LAT: “Why Are Unhealthy People so Reluctant to Change Their Lifestyles?”
The title says it all, doesn’t it?
Amazingly, people who have already suffered heart trouble, diabetes or other lifestyle-related illnesses —people who intimately know the consequences of their behaviors — often have an especially hard time turning things around. It seems it takes more than a wake-up call, even a life-threatening one, to get people to give up their unhealthful ways.
At least 40% of smokers who survive a heart attack are still puffing away a year later.
And you might think that an overweight person would slim down after a heart attack.
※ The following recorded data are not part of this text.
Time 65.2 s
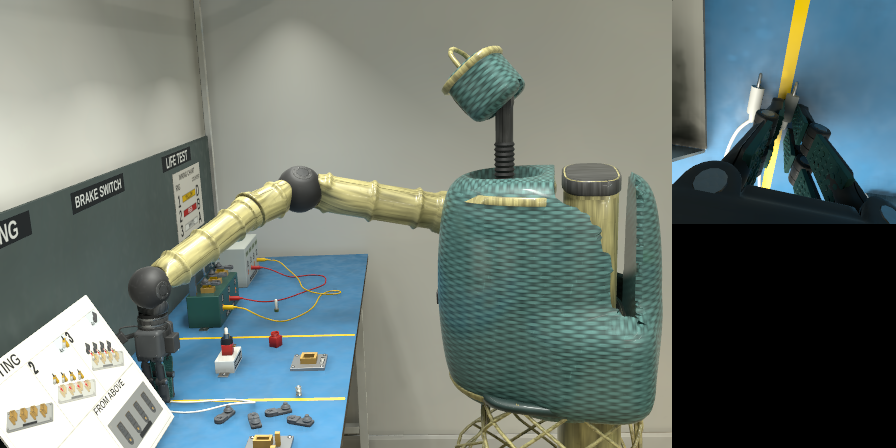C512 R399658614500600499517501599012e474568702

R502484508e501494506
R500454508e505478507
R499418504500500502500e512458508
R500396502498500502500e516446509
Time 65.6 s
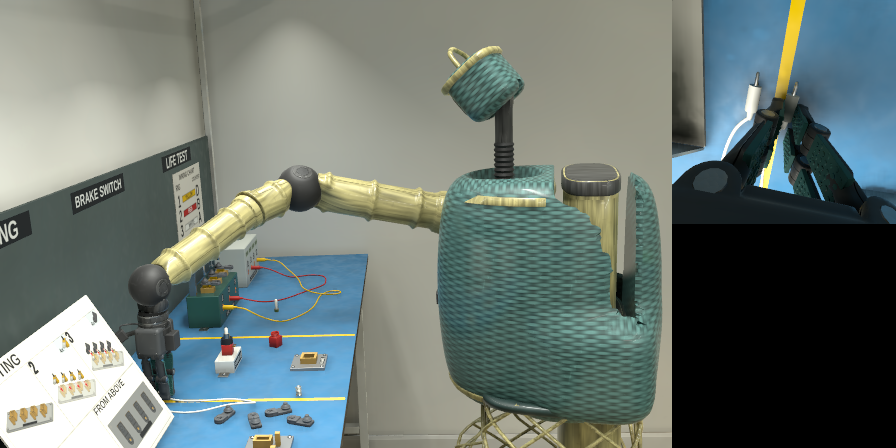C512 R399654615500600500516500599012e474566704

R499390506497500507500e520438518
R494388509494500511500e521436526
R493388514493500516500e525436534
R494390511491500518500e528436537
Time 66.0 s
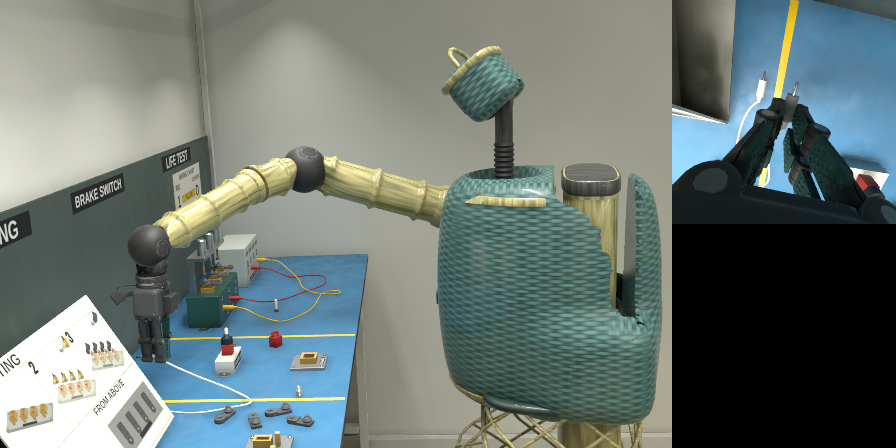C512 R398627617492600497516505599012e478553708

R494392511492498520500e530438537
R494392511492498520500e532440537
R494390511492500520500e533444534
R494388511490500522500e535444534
But often, not so. Researchers at Washington University in St. Louis followed a group of more than 1,200 overweight men and women for a year following a heart attack. Their study, published in the American Heart Journal in 2007, found that individuals lost an average of just 0.2% of their body weight. For a 220-pound man, that would translate to less than 1 pound of weight loss.
I’ve known people like this… some are simply fatalistic while others are (apparently) in denial. It’s their choice, of course, although it’s a head-scratcher for the rest of us, for sure.
May 23, 2011
Head-scratcher for sure. I just don’t get it. It seems to me if you are doing something that causes a major health issue, you would stop.
Obviously I am not smart enough to understand.